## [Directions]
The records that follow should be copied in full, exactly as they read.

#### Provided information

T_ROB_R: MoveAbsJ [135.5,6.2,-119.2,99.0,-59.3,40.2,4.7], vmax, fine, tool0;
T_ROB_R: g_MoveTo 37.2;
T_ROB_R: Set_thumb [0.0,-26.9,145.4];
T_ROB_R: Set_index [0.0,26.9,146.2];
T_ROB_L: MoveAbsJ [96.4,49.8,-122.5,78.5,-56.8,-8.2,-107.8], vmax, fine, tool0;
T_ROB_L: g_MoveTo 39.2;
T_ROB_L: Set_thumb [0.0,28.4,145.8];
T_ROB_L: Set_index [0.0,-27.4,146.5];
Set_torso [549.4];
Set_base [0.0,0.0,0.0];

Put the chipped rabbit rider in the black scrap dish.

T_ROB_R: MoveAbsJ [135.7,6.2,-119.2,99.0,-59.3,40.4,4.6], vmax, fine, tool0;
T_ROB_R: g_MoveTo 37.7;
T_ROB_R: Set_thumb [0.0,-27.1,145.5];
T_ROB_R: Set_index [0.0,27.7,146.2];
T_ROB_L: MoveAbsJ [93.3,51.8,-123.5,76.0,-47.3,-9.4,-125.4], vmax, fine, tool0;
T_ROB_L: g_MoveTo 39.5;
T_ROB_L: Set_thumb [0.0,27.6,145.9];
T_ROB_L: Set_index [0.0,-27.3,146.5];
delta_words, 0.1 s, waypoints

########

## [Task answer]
T_ROB_R: MoveAbsJ [135.5,6.2,-119.2,99.0,-59.3,40.2,4.7], vmax, fine, tool0;
T_ROB_R: g_MoveTo 37.2;
T_ROB_R: Set_thumb [0.0,-26.9,145.4];
T_ROB_R: Set_index [0.0,26.9,146.2];
T_ROB_L: MoveAbsJ [96.4,49.8,-122.5,78.5,-56.8,-8.2,-107.8], vmax, fine, tool0;
T_ROB_L: g_MoveTo 39.2;
T_ROB_L: Set_thumb [0.0,28.4,145.8];
T_ROB_L: Set_index [0.0,-27.4,146.5];
Set_torso [549.4];
Set_base [0.0,0.0,0.0];

Put the chipped rabbit rider in the black scrap dish.

T_ROB_R: MoveAbsJ [135.7,6.2,-119.2,99.0,-59.3,40.4,4.6], vmax, fine, tool0;
T_ROB_R: g_MoveTo 37.7;
T_ROB_R: Set_thumb [0.0,-27.1,145.5];
T_ROB_R: Set_index [0.0,27.7,146.2];
T_ROB_L: MoveAbsJ [93.3,51.8,-123.5,76.0,-47.3,-9.4,-125.4], vmax, fine, tool0;
T_ROB_L: g_MoveTo 39.5;
T_ROB_L: Set_thumb [0.0,27.6,145.9];
T_ROB_L: Set_index [0.0,-27.3,146.5];
delta_words, 0.1 s, waypoints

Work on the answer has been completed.